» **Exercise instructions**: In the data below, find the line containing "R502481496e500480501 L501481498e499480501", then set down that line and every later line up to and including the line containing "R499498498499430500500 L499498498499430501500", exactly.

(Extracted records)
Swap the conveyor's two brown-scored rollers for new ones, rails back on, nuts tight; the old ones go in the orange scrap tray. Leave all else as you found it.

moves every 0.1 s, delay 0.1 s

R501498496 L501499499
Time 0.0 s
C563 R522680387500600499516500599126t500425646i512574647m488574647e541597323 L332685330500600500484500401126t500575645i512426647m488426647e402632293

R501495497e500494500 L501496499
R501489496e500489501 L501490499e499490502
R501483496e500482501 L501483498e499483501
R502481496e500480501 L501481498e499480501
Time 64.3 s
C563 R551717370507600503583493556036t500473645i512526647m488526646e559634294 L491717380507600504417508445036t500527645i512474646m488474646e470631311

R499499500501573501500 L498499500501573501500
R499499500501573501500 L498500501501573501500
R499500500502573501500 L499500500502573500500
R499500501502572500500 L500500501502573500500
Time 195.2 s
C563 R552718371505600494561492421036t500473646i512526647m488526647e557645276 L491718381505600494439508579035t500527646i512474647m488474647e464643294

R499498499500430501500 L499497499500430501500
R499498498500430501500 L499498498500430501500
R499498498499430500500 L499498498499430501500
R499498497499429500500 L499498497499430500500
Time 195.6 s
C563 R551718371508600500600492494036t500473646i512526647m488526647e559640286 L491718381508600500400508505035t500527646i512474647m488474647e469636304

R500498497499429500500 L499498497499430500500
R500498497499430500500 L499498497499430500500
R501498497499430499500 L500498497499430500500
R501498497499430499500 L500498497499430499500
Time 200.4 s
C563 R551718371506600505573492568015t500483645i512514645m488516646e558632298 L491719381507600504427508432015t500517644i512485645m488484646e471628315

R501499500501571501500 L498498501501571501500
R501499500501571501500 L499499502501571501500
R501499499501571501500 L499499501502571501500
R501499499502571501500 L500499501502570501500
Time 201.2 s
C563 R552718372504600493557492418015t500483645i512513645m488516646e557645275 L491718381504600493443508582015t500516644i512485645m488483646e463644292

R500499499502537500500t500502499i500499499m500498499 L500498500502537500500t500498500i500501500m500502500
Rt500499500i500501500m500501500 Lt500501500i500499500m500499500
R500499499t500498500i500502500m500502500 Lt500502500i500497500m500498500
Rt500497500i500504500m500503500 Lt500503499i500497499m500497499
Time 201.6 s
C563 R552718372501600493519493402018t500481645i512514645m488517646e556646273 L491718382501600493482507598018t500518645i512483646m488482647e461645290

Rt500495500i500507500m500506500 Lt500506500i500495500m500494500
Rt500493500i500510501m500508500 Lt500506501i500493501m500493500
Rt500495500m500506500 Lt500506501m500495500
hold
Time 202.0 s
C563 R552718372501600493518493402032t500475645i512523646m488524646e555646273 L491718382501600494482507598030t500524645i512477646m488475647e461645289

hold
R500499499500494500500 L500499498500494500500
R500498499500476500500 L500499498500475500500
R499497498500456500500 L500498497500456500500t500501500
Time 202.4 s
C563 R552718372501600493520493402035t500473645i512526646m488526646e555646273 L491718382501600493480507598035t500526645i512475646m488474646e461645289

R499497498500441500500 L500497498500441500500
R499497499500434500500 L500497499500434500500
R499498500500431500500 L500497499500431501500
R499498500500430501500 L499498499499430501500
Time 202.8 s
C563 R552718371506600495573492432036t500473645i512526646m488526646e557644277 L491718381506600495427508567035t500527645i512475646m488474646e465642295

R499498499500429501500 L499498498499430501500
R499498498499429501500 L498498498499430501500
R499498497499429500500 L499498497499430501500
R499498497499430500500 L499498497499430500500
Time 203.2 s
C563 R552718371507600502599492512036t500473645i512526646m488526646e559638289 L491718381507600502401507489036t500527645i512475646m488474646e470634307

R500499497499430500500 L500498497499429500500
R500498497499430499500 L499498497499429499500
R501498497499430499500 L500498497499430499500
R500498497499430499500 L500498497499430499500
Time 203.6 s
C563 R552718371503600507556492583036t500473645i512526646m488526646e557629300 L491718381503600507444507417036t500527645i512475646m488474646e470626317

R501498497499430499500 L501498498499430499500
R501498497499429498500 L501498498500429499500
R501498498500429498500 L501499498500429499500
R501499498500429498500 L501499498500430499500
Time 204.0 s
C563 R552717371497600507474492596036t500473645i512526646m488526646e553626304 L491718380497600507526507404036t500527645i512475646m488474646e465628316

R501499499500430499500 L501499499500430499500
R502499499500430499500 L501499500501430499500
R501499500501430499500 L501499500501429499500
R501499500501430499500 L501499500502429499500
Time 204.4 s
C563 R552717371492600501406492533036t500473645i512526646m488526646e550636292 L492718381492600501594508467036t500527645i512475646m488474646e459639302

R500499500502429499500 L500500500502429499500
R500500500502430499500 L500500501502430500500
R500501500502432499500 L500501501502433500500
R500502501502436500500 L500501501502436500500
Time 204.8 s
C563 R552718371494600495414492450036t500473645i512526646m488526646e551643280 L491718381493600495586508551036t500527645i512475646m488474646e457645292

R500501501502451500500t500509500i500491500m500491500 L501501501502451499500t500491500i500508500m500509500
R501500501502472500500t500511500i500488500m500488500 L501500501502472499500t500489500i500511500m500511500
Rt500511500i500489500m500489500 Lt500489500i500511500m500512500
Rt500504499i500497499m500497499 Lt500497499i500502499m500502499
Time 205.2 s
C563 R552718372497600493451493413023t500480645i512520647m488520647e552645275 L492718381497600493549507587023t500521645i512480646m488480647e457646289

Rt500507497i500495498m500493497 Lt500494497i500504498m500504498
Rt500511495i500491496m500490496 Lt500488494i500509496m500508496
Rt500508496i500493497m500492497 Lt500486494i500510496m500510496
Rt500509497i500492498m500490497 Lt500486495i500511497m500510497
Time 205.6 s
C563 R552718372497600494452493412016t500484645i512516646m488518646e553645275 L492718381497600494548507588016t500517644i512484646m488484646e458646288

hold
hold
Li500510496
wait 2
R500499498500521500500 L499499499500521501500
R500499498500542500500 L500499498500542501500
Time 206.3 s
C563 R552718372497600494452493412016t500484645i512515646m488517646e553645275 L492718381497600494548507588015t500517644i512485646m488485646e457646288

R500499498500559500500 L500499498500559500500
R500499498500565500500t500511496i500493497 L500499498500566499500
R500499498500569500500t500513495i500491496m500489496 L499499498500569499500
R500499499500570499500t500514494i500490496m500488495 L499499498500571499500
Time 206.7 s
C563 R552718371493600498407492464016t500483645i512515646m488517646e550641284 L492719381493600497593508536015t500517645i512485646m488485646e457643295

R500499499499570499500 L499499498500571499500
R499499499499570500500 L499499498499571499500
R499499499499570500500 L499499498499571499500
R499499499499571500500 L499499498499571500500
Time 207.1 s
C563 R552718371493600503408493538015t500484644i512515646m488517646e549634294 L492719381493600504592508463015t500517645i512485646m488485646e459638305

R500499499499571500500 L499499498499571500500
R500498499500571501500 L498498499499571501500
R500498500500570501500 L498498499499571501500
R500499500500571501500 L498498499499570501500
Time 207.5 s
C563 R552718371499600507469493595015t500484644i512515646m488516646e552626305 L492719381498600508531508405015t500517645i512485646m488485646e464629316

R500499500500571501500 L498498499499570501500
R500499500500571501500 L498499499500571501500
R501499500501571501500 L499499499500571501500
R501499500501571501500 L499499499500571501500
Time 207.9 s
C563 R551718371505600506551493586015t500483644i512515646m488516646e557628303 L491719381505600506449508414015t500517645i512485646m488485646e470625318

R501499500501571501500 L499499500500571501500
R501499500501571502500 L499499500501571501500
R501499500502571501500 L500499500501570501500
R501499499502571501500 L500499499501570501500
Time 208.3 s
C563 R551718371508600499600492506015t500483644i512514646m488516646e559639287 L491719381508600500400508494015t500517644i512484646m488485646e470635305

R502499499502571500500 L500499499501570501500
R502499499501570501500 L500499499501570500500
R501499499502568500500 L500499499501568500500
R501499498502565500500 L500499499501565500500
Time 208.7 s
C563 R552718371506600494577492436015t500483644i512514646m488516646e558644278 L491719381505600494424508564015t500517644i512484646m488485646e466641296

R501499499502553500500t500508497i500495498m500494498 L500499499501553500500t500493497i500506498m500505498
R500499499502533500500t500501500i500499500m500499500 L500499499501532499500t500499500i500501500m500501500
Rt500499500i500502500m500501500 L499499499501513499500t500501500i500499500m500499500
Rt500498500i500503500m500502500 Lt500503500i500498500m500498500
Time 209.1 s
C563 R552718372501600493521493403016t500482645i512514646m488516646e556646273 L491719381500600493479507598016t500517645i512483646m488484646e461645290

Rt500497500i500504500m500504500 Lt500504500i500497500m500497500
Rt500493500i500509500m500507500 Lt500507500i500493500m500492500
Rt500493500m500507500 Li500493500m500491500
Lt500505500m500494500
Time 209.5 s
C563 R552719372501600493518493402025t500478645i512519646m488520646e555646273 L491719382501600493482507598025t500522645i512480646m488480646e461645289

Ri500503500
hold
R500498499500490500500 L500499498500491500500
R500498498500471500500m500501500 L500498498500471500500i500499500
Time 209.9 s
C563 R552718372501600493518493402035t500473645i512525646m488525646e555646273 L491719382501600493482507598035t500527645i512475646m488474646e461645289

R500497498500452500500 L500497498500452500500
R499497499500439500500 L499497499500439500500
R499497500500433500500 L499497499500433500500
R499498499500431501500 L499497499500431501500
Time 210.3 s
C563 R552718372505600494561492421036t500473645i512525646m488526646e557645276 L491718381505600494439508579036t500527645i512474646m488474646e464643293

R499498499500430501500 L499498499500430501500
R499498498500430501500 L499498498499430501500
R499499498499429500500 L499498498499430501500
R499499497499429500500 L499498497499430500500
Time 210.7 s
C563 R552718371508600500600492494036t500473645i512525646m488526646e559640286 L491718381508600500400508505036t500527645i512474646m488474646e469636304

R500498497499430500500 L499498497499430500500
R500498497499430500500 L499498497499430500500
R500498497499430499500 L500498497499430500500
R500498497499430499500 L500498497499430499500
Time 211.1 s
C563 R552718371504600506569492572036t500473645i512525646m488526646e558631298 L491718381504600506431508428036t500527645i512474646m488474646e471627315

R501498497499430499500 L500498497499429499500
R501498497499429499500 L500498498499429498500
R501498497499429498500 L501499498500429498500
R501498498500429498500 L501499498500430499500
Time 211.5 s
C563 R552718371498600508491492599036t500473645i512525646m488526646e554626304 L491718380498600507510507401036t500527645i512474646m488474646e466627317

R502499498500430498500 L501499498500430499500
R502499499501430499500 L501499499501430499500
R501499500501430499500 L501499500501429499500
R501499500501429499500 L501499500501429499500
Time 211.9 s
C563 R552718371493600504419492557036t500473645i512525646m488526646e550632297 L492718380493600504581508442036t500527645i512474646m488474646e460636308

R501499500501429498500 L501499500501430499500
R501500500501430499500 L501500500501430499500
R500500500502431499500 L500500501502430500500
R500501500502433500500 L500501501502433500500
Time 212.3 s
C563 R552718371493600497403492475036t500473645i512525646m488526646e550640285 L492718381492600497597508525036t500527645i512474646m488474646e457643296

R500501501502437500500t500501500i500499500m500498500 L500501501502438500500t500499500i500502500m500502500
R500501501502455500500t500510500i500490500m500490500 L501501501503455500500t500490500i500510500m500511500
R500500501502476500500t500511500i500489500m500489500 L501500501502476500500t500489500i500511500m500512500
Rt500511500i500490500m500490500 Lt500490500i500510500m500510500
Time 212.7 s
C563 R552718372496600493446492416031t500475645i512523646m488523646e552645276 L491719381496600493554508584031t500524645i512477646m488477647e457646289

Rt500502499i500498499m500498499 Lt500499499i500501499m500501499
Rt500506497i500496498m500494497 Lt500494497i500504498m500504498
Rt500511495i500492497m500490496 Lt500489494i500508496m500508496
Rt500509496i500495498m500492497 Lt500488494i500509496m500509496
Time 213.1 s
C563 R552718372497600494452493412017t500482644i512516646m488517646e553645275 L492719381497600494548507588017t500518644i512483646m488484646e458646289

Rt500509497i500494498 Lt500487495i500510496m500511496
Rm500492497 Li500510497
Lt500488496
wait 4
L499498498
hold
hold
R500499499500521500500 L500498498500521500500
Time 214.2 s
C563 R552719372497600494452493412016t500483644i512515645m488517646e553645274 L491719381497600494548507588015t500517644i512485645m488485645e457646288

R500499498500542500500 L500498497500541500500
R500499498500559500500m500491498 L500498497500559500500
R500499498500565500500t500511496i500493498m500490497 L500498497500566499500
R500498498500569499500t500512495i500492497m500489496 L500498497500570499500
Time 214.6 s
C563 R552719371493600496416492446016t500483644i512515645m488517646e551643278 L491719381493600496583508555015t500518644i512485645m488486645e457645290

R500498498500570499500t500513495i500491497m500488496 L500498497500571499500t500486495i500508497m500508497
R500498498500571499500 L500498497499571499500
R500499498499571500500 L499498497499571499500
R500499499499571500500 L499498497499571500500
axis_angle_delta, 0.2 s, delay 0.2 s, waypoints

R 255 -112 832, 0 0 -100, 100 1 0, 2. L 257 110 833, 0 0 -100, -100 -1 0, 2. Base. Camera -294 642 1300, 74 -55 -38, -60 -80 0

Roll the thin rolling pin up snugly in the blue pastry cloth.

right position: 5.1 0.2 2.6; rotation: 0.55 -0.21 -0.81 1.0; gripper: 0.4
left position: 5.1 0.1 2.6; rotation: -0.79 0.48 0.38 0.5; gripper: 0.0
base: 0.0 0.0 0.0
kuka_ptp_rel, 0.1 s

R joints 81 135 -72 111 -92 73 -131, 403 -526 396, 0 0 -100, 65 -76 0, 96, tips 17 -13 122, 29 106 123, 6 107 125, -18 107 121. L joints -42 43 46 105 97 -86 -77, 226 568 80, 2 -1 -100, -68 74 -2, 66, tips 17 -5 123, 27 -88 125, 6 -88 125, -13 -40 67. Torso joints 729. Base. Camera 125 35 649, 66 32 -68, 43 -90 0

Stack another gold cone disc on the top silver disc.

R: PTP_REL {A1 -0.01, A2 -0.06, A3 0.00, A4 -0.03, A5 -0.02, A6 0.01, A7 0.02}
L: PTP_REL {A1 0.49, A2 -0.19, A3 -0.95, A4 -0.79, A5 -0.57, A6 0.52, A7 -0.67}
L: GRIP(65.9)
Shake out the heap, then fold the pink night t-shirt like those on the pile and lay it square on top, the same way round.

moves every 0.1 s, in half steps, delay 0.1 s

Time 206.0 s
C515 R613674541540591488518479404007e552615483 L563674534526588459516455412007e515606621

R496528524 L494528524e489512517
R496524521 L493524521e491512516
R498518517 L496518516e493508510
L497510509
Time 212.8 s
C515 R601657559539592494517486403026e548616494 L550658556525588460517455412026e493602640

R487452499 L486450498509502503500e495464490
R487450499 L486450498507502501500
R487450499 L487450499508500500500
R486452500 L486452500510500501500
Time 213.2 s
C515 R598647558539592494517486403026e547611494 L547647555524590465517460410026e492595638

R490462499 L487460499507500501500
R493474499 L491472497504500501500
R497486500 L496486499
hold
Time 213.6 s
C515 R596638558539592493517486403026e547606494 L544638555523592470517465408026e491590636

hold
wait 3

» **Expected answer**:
R502481496e500480501 L501481498e499480501
Time 64.3 s
C563 R551717370507600503583493556036t500473645i512526647m488526646e559634294 L491717380507600504417508445036t500527645i512474646m488474646e470631311

R499499500501573501500 L498499500501573501500
R499499500501573501500 L498500501501573501500
R499500500502573501500 L499500500502573500500
R499500501502572500500 L500500501502573500500
Time 195.2 s
C563 R552718371505600494561492421036t500473646i512526647m488526647e557645276 L491718381505600494439508579035t500527646i512474647m488474647e464643294

R499498499500430501500 L499497499500430501500
R499498498500430501500 L499498498500430501500
R499498498499430500500 L499498498499430501500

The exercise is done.